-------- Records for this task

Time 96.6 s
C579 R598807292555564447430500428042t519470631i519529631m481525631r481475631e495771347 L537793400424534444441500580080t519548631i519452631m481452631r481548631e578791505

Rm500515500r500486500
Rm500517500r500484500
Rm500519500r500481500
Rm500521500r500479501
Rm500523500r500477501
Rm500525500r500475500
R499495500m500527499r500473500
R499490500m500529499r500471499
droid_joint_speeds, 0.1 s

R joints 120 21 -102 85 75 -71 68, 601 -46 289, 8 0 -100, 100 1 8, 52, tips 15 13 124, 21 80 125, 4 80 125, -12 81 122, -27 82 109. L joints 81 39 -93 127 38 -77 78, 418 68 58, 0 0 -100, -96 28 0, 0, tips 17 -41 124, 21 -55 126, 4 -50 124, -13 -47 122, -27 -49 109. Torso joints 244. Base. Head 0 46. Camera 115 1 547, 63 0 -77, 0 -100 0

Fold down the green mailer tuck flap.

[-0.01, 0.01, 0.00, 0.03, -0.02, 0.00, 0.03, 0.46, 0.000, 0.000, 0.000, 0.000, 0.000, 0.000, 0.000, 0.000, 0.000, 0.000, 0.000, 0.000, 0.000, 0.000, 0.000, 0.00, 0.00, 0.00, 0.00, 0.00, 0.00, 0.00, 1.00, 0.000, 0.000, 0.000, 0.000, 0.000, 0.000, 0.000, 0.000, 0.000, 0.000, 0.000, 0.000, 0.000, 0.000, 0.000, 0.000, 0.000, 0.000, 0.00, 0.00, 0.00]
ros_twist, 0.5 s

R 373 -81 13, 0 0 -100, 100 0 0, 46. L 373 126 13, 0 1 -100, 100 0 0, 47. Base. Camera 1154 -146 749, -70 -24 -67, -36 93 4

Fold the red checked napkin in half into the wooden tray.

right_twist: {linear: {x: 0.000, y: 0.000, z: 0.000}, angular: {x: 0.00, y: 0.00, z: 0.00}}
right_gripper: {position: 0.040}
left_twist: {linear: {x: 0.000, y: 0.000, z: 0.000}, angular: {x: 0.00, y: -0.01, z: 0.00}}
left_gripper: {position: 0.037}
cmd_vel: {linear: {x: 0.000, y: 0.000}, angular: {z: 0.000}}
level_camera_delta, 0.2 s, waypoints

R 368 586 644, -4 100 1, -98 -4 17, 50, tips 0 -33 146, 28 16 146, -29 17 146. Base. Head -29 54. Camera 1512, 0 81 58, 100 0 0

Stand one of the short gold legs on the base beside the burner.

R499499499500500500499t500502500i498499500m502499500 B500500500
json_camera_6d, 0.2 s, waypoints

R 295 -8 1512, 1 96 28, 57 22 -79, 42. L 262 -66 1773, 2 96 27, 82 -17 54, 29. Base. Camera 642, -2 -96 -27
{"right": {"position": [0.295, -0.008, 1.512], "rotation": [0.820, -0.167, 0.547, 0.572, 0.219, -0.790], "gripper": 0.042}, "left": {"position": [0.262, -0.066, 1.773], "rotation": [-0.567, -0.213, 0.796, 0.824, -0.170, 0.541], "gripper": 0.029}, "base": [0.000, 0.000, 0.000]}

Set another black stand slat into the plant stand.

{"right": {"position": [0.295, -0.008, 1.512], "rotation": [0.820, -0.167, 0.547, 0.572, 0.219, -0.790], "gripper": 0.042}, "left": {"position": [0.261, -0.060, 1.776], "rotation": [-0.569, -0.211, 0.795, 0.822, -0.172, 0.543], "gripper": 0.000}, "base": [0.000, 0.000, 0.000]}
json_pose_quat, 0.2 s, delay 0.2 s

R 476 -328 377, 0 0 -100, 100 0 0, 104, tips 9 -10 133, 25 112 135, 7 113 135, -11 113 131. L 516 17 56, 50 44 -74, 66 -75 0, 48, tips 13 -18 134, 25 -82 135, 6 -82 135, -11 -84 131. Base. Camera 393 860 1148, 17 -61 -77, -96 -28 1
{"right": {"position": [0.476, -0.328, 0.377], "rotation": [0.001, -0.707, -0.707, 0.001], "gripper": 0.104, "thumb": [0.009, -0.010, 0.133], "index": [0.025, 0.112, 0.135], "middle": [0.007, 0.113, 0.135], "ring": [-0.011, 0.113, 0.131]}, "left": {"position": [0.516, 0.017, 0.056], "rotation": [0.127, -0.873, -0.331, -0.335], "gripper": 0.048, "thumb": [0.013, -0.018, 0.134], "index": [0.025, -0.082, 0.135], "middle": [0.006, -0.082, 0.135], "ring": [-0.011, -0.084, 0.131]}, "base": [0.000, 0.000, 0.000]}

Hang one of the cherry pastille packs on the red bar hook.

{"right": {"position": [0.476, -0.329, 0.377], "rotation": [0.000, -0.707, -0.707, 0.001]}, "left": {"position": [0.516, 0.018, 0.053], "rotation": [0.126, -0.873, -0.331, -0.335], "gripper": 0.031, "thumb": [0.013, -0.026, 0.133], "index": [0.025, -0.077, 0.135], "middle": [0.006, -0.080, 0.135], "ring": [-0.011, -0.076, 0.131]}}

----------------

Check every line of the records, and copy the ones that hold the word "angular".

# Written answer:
right_twist: {linear: {x: 0.000, y: 0.000, z: 0.000}, angular: {x: 0.00, y: 0.00, z: 0.00}}
left_twist: {linear: {x: 0.000, y: 0.000, z: 0.000}, angular: {x: 0.00, y: -0.01, z: 0.00}}
cmd_vel: {linear: {x: 0.000, y: 0.000}, angular: {z: 0.000}}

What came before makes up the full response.